Hiperlipoproteinemiler Nelerdir?
Kan plazmasında bulunan başlıca yağlar; trigliserid, kolesterol ve fosfolipidlerdir. Bu lipitler, apolipoprotein denilen yapılara bağlanarak lipoprotein komplekslerini oluştururlar ve bu şekilde kan plazmasında taşınırlar. Bu lipoproteinler, başlıca altı gruba ayrılmaktadır. Bunlar; şilomikronlar, LDL (düşük dansiteli lipoproteinler), HDL (yüksek dansiteli lipoproteinler), VLDL ( çok düşük dansiteli lipoproteinler), IDL (orta dansiteli lipoproteinler) ve lipoprotein-a yapılarıdır.
Hiperlipoproteinemiler ise, lipoprotein metabolizmasında rol alan enzimlerin eksikliği veya çeşitli faktörlerin bozuklukları nedeniyle, lipoproteinlerin sentezleri ve yıkımlarında bozukluklar oluşması ve bunun yol açtığı kan plazmasında lipoproteinlerin yükselmesi durumudur.
Sağlıklı bireylerde, LDL kolesterol 130 mg/dl’nin, total kolesterol 200 mg/dl‘nin, trigliseritler ise 150 mg/dl’nin altındadır. HDL kolesterol ise 40 mg/dl’den yüksektir.
- Hipolipoproteinemi hastalarında, çok yüksek değerlere ulaşabilen kolesterol ve trigliserit değerlerinin düşürülmesi için ilk adım, hastanın beslenmesinin düzenlenmesidir.
Hiperlipoproteinemiler, altı gruba ayrılmıştır.
- Tip I hiperlipoproteinemide, şilomikronların sorumlu olduğu trigliseritler plazmada yüksek miktarda bulunmaktadır.
- Tip II a-hiperlipoproteinemilerde, LDL’nin sorumlu olduğu kolesterol yükselmesi görülmektedir.
- Tip II b-hiperlipoproteinemilerde, LDL ve VLDL’nin sorumlu olduğu kolesterol ve trigliseritlerin plazmada yüksekliği görülmektedir.
- Tip III hiperlipoproteinemilerde, LDL’ nin sorumlu olduğu kolesterol ve trigliserit yüksekliği görülmektedir.
- Tip IV hiperlipoproteinemilerde, VLDL’nin sorumlu olduğu trigliserit yüksekliği görülmektedir.
- Tip V hiperlipoproteinemilerde ise, şilomikronlar ve VLDL’nin sorumlu olduğu kolesterol ve trigliserit yüksekliği görülmektedir.

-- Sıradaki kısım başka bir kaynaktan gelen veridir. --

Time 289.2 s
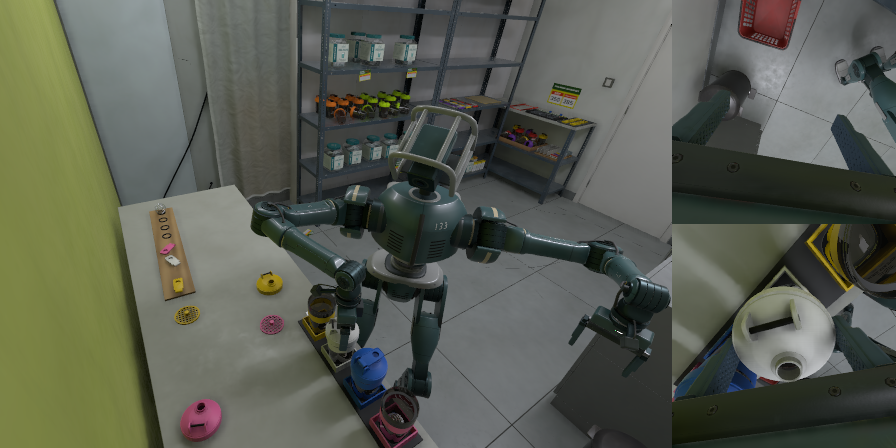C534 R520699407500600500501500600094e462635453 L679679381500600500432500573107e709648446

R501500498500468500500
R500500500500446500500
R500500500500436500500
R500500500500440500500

Ülkemizde bildirilen bir vakada; iki kardeş, bulantı, kusma ve ksantom belirtileriyle hastaneye başvurmuş, serum lipitleri, kolesterol ve trigliseritlerinin yükseldiği belirlenmiş ve hastalara Tip V hiperlipoproteinemi teşhisi konulmuş ve diyet tedavisi önerilmiştir.
Hiperlipoproteinemi’de Beslenme Tedavisi Nasıl Olmalıdır?
Hiperlipoproteinemilerde beslenme tedavisi çok önemlidir. Hastaların beslenme tedavisi, mutlaka beslenme uzmanı tarafından takip edilmelidir.
Hastaların diyetlerindeki yağ asidi içeriği ve türleri, hastalığın tedavisinde çok önemli bir yer tutmaktadır. Hastalarda doymuş yağ oranlarını sınırlandırılması, tekli doymamış ve çoklu doymamış yağların belli miktarlarda alınması çok önemlidir. Günlük alınan toplam kalorinin sadece %7’ye kadar olan kısmı doymuş yağlardan gelmelidir. Çoklu doymamış yağ oranı günlük alınan kalorinin %10’unu aşmamalı, tekli doymamış yağ asitlerinin ise kalorinin %20’sini aşmaması önerilmektedir.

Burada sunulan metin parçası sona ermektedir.